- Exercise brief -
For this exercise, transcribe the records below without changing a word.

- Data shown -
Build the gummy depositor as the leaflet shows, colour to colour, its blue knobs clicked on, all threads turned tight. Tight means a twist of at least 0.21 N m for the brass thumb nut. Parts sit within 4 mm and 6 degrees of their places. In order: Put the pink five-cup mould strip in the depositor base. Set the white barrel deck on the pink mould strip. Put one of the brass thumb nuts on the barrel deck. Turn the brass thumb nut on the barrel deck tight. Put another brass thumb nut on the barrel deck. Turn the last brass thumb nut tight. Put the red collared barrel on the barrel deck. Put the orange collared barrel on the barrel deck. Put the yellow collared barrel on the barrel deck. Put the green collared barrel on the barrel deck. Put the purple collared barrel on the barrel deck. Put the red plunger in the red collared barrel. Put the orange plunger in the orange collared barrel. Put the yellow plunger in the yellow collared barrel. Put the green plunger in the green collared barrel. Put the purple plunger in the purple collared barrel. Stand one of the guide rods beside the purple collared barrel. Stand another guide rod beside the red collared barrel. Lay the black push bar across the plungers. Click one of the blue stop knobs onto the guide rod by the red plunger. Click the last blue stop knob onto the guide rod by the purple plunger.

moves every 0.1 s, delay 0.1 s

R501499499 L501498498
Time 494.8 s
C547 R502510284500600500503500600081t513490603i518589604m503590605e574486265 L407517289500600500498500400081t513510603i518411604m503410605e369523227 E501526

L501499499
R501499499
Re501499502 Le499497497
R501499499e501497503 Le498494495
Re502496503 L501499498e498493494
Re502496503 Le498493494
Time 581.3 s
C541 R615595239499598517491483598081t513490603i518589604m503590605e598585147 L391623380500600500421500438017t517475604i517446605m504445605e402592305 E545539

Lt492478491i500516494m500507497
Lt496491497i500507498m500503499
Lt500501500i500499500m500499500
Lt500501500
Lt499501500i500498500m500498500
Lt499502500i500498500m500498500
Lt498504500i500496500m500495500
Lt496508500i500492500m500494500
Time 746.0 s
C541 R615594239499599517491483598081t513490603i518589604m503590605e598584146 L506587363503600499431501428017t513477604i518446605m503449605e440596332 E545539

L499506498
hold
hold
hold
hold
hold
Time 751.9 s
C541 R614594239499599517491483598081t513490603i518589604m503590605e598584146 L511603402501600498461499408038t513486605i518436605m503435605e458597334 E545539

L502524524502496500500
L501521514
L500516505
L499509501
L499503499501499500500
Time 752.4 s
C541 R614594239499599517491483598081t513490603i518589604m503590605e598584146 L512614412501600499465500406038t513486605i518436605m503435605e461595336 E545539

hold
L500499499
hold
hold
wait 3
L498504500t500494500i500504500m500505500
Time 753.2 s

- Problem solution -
Build the gummy depositor as the leaflet shows, colour to colour, its blue knobs clicked on, all threads turned tight. Tight means a twist of at least 0.21 N m for the brass thumb nut. Parts sit within 4 mm and 6 degrees of their places. In order: Put the pink five-cup mould strip in the depositor base. Set the white barrel deck on the pink mould strip. Put one of the brass thumb nuts on the barrel deck. Turn the brass thumb nut on the barrel deck tight. Put another brass thumb nut on the barrel deck. Turn the last brass thumb nut tight. Put the red collared barrel on the barrel deck. Put the orange collared barrel on the barrel deck. Put the yellow collared barrel on the barrel deck. Put the green collared barrel on the barrel deck. Put the purple collared barrel on the barrel deck. Put the red plunger in the red collared barrel. Put the orange plunger in the orange collared barrel. Put the yellow plunger in the yellow collared barrel. Put the green plunger in the green collared barrel. Put the purple plunger in the purple collared barrel. Stand one of the guide rods beside the purple collared barrel. Stand another guide rod beside the red collared barrel. Lay the black push bar across the plungers. Click one of the blue stop knobs onto the guide rod by the red plunger. Click the last blue stop knob onto the guide rod by the purple plunger.

moves every 0.1 s, delay 0.1 s

R501499499 L501498498
Time 494.8 s
C547 R502510284500600500503500600081t513490603i518589604m503590605e574486265 L407517289500600500498500400081t513510603i518411604m503410605e369523227 E501526

L501499499
R501499499
Re501499502 Le499497497
R501499499e501497503 Le498494495
Re502496503 L501499498e498493494
Re502496503 Le498493494
Time 581.3 s
C541 R615595239499598517491483598081t513490603i518589604m503590605e598585147 L391623380500600500421500438017t517475604i517446605m504445605e402592305 E545539

Lt492478491i500516494m500507497
Lt496491497i500507498m500503499
Lt500501500i500499500m500499500
Lt500501500
Lt499501500i500498500m500498500
Lt499502500i500498500m500498500
Lt498504500i500496500m500495500
Lt496508500i500492500m500494500
Time 746.0 s
C541 R615594239499599517491483598081t513490603i518589604m503590605e598584146 L506587363503600499431501428017t513477604i518446605m503449605e440596332 E545539

L499506498
hold
hold
hold
hold
hold
Time 751.9 s
C541 R614594239499599517491483598081t513490603i518589604m503590605e598584146 L511603402501600498461499408038t513486605i518436605m503435605e458597334 E545539

L502524524502496500500
L501521514
L500516505
L499509501
L499503499501499500500
Time 752.4 s
C541 R614594239499599517491483598081t513490603i518589604m503590605e598584146 L512614412501600499465500406038t513486605i518436605m503435605e461595336 E545539

hold
L500499499
hold
hold
wait 3
L498504500t500494500i500504500m500505500
Time 753.2 s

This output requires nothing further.